Это была моя последняя встреча с Ольгой Дмитриевной. Она прожила еще несколько лет и даже ездила в Крым. Но больше всего она любила жить у себя в Тирлеве и «рисовать природу», как она говорила.
17. Юрий Тынянов[523]
Мне кажется, что с Юрием Николаевичем Тыняновым я никогда не знакомилась, а была знакома всегда. Тынянов был одним из постоянных обитателей нашего мира. Он был молод, но уже прожил большую, неизвестную мне жизнь, которая протекала где-то в русской провинции, окончил Петербургский университет, знал литературу русскую и западную, знал западные языки, знал бесконечно много. Он был молод и стоял за молодость. Он приходил к «Серапионовым братьям», и его суждения выслушивались с большим вниманием, хотя он и не был нашим мэтром.
Он работал в издательстве «Всемирная литература», во главе которого стоял Горький.
Тынянов состоял в Вольной философской ассоциации, в просторечии Вольфила, где властвовали Сологуб, Кузмин, Блок, принимавшие его как равного, где Юрий Николаевич вел яростные споры с Ивановым-Разумником, Мейером, Штейнбергом.

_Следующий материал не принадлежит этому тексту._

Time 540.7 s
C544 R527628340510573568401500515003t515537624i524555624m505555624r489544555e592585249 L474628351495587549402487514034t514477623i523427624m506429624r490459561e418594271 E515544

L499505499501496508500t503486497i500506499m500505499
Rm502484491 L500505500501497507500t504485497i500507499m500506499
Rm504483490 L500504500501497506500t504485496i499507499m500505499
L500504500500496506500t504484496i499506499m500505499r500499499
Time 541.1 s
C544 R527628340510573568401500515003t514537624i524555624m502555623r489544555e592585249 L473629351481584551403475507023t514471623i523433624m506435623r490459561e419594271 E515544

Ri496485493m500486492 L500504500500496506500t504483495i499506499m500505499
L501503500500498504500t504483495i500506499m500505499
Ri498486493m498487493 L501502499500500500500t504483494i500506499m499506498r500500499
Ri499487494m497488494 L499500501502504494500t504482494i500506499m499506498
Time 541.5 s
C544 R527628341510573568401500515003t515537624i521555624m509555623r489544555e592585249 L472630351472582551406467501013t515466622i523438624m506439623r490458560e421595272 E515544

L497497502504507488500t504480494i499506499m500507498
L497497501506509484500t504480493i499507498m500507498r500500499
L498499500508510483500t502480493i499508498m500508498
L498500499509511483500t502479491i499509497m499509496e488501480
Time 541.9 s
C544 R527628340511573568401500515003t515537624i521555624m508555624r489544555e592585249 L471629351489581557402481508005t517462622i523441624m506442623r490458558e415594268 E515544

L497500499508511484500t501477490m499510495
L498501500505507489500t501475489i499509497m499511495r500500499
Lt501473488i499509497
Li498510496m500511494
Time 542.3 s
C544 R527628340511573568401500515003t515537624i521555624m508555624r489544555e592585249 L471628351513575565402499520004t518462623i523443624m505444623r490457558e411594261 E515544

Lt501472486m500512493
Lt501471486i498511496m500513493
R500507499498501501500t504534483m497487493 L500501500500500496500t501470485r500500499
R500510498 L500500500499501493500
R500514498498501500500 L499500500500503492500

Он бывал в издательстве, где его появление вызывало порыв свежего ветра. Мы часто встречались на улице и тогда шли вместе по Невскому на Пески до Греческого, на котором он жил, или на Загородный, где жила я. Мы говорили, говорили, говорили. О чем? О политике, о революции, о новых явлениях в литературе, об истории литературы.
В 1922 году я получила по почте от Ильи Григорьевича Эренбурга его первый роман «Хулио Хуренито»[524]
и написала реферат об этой книге для Вольфилы. Вольфила помещалась на Фонтанке, в доме 50, в квартире, которую использовали для собрания Союза поэтов. По вечерам, начиная с 6 часов, электрические лампочки горели вполнакала. Президиум сидел за большим столом, докладчик за маленьким столиком, а слушатели рассаживались согласно собственным симпатиям в большом зале, кто где хотел. Обычно там бывали Анна Васильевна Ганзен, М.Л. Лозинский, Евгений Замятин, В.А. Зоргенфрей, Петр Губер, Зуккау, Е.Я. Данько, В. Боцяновский, Бенедикт Лившиц, Кржевский и многие другие.